The NameNode may be overloaded. Check the logs for messages that say "discarding calls..."
There may not be enough (any) DataNode nodes running for the data to be written. Again, check the logs.
Every DataNode on which the blocks were stored might be down (or not connected to the NameNode; it is impossible to distinguish the two).

 

Looks like HDFS issues, can you post from Hue or HDFS command line

 

https://cwiki.apache.org/confluence/display/HADOOP2/TroubleShooting

 

avatar
Explorer

Hi Timothy,

The NameNode may be overloaded. Check the logs for messages that say "discarding calls..."

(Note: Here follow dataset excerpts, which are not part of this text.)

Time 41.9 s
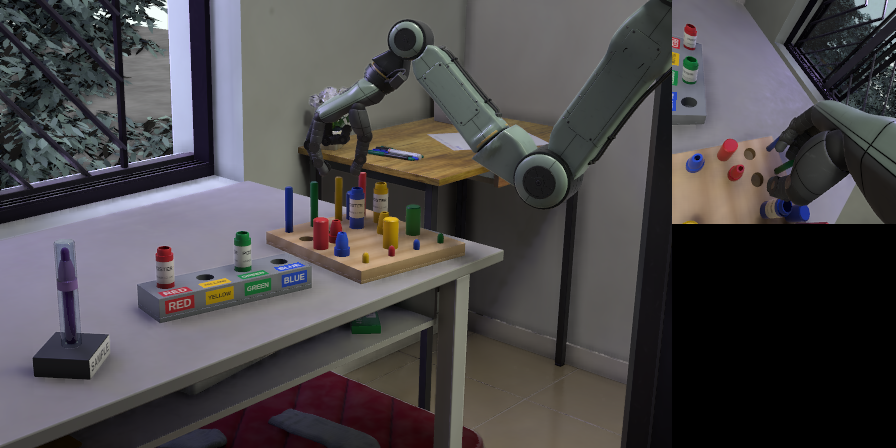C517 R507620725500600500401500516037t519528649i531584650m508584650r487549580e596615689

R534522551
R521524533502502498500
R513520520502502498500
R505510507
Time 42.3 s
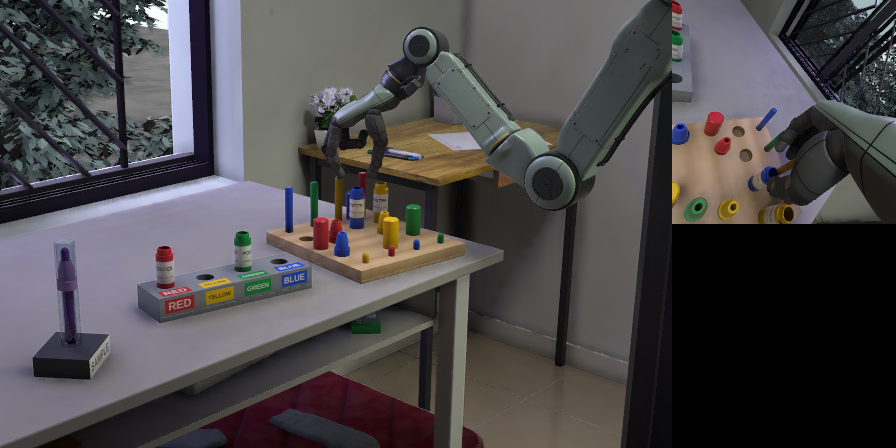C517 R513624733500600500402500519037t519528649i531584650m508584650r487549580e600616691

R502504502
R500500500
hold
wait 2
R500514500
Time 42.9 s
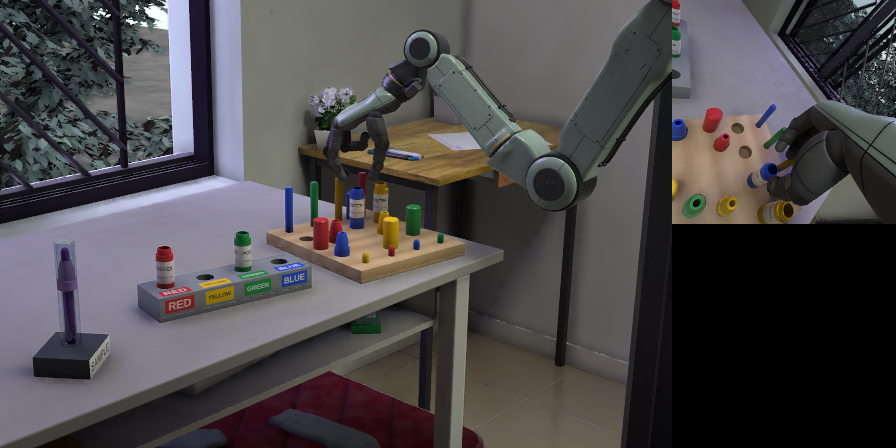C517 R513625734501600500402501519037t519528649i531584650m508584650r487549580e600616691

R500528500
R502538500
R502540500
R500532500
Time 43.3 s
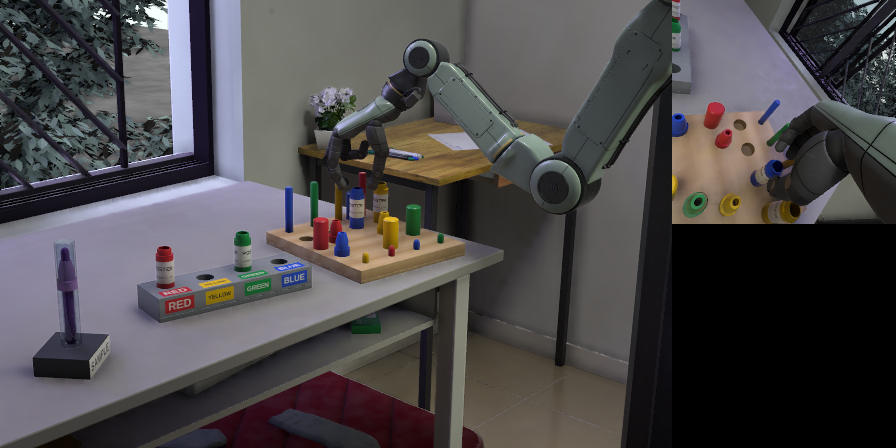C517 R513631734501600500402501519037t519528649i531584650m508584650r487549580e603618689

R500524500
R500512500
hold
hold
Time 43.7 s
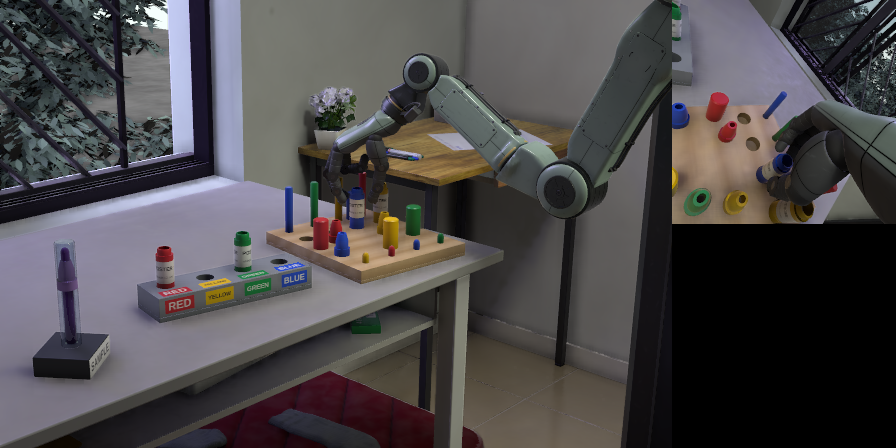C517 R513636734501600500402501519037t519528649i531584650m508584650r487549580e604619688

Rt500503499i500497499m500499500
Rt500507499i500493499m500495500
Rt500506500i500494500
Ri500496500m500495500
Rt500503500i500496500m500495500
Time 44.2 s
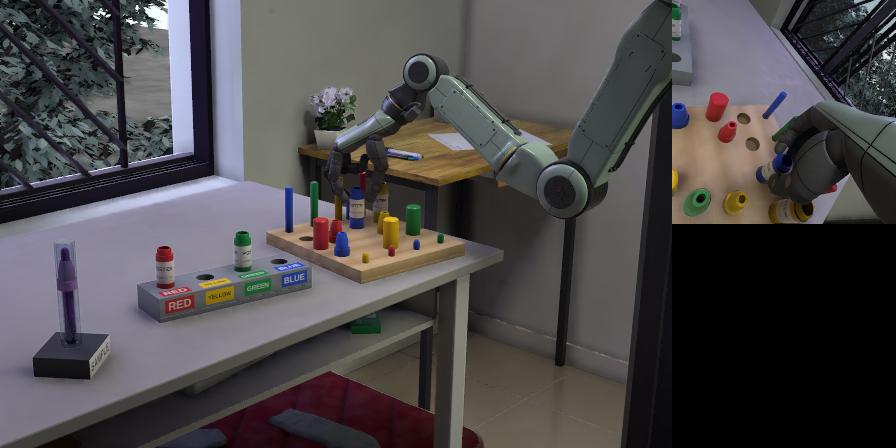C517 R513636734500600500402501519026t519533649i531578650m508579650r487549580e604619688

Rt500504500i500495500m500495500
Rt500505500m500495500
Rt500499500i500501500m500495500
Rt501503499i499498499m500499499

    - Name node is fine and works fine when I actually have a nifi instance running in my laptop and use the same work flow with same configurations am able to write the file successfully to the same cluster
There may not be enough (any) DataNode nodes running for the data to be written. Again, check the logs. - All datanodes are up and running, Will check the logs and get back to you
Every DataNode on which the blocks were stored might be down (or not connected to the NameNode; it is impossible to distinguish the two). - Am able to put file from command line.

 

avatar
Explorer

Hi Timothy,

 

Here is the dfs admin report

 

[hdfssuperuser@abc ~]$ hadoop dfsadmin -report

 

Configured Capacity: 8748844187648 (7.96 TB) Present Capacity: 8649609633023 (7.87 TB) DFS Remaining: 6585870316863 (5.99 TB) DFS Used: 2063739316160 (1.88 TB) DFS Used%: 23.86% Live datanodes (4): Name: 0.1.0.1:50010 Hostname: abc Rack: /default Decommission Status : Normal Configured Capacity: 2187211046912 (1.99 TB) DFS Used: 673284505773 (627.05 GB) Non DFS Used: 24917778259 (23.21 GB) DFS Remaining: 1488606111329 (1.35 TB) DFS Used%: 30.78% DFS Remaining%: 68.06% 

avatar
Master Guru

What kerberos ID are you logged into on your PC vs in the NiFi cluster.

 

Perhaps the NiFi kerberos ID does not have WRITE permissions to that directory or you are not logged into Kerberos on NiFi cluster.

 

People usually don't have the same kerberos credentials on their PC as on their cluster.    Should be a service user not a personal user.

avatar
Master Guru

Could be local security or file permissions or IPtables / Firewall between NiFi cluster and HDFS.

 

https://www.edureka.co/community/30977/hadoop-hdfs-exception-in-createblockoutputstream

 

Could be crypto libraries installed?

 

https://community.cloudera.com/t5/Support-Questions/NiFi-PutHDFS-Writing-Zero-Bytes-appears-to-be-cr...

 

If this NiFi installed via CDF/CFM Cloudera Manager?   If so, please open a support ticket.

avatar
Explorer

It's actually the same, however the NiFi service is being run by root and I use a service account principal and it's keytab in the PutHDFS processor, So do you say that "root" is not having sufficient privileges to write the file into HDFS?

avatar
Master Guru

Most people doing give root accounts HDFS accounts or kerberos accounts.   Depends on the environment.

 

Just trying to see what is different between environments.

 

If it's not user, permissions, firewall, version of NiFi, that's weird.

 

I have seen some odd setups of Linux where security intercepts somethings or prevents root users from doing certain things.   i have seen devops tools change permissions automatically in the background.

 

You can change PutHDFS to Primary node to have just one write to it to narrow down which machine in the cluster may have an issue.